The recent attack on Salman Rushdie, like the massacre of the Charlie Hebdo cartoonists in 2015, raises fundamental questions about the limits of free speech. There are no easy answers.
Those of us who live in liberal democracies are predictably appalled by the very idea of restrictions, formal or otherwise, on our freedom of speech. Nevertheless how do we react when the target is something sacred within our own culture?
For example, were we in Ireland not aghast about the proposal by Channel 4 to develop a comedy series about the Great Famine? The project was eventually abandoned because of the adverse reaction to it.
And what about the impossibility of satirising the obligatory wearing of the poppy on the BBC in November each year – a point made by the distinguished British theologian, Tina Beattie, in the wake of the Charlie Hebdo massacre?
Remember
We should also remember the outcry when the Monty Python film Life of Brian was released in 1979. We need to be careful not to be hypocritically one-sided in our defence of free speech.
So, are there any limits to freedom of speech? Most of us would agree that nobody is entitled to knowingly speak an untruth or to use abusive language. Nor do we have a right to articulate naked prejudice, to present material or images that are irredeemably racist or xenophobic, anti-Semitic or anti-Islamic, sexist or homophobic. It is wrong to target individuals for what they are, as distinct from what they do.
There is a world of difference between these two approaches. Both may give offence, but whereas the first is gratuitously offensive and hateful, the second is aimed at making people think and question their actions, values and received orthodoxies – and that is an entirely valid pursuit.

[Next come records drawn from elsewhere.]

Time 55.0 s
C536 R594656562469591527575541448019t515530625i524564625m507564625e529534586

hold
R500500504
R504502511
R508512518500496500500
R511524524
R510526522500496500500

As the great American jurist, Oliver Wendell Holmes, once observed, “the best test of truth is the power of the thought to get itself accepted in the competition of the market”.
Of course, it is important not to overestimate the extent of the offence that may result from the exercise of freedom of speech – or to be too sympathetic to the allegedly offended. There are, undoubtedly, some people who make it their business to take offence at the slightest thing – in other words, professional offendees.
It is not necessary to take account of them: they are just a nuisance. As for the few who may be genuinely offended – those, in other words, who cannot bring themselves to entertain an idea that is foreign to them – it is open to them simply to disregard the offending item. Nobody is forcing them to read it; they are free to exercise their right to ignore it. Offence is thus very easily avoided.
Offence
In reality, however, much of so-called “offence” is contrived – and calls to suppress the offending material not actually about avoiding offence, but rather about control. Those who exercise control over others – political, religious, economic or otherwise – wish (understandably) to retain it and if possible expand it, and will try to exclude anything and everything that might undermine their authority and the value system, beliefs and thought processes upon which their authority rests.
Protestations of offence are all too often just a cover for denying those they subjugate, or wish to subjugate, the intellectual means to challenge them. It is an insidious manifestation of tyranny, and should be resisted.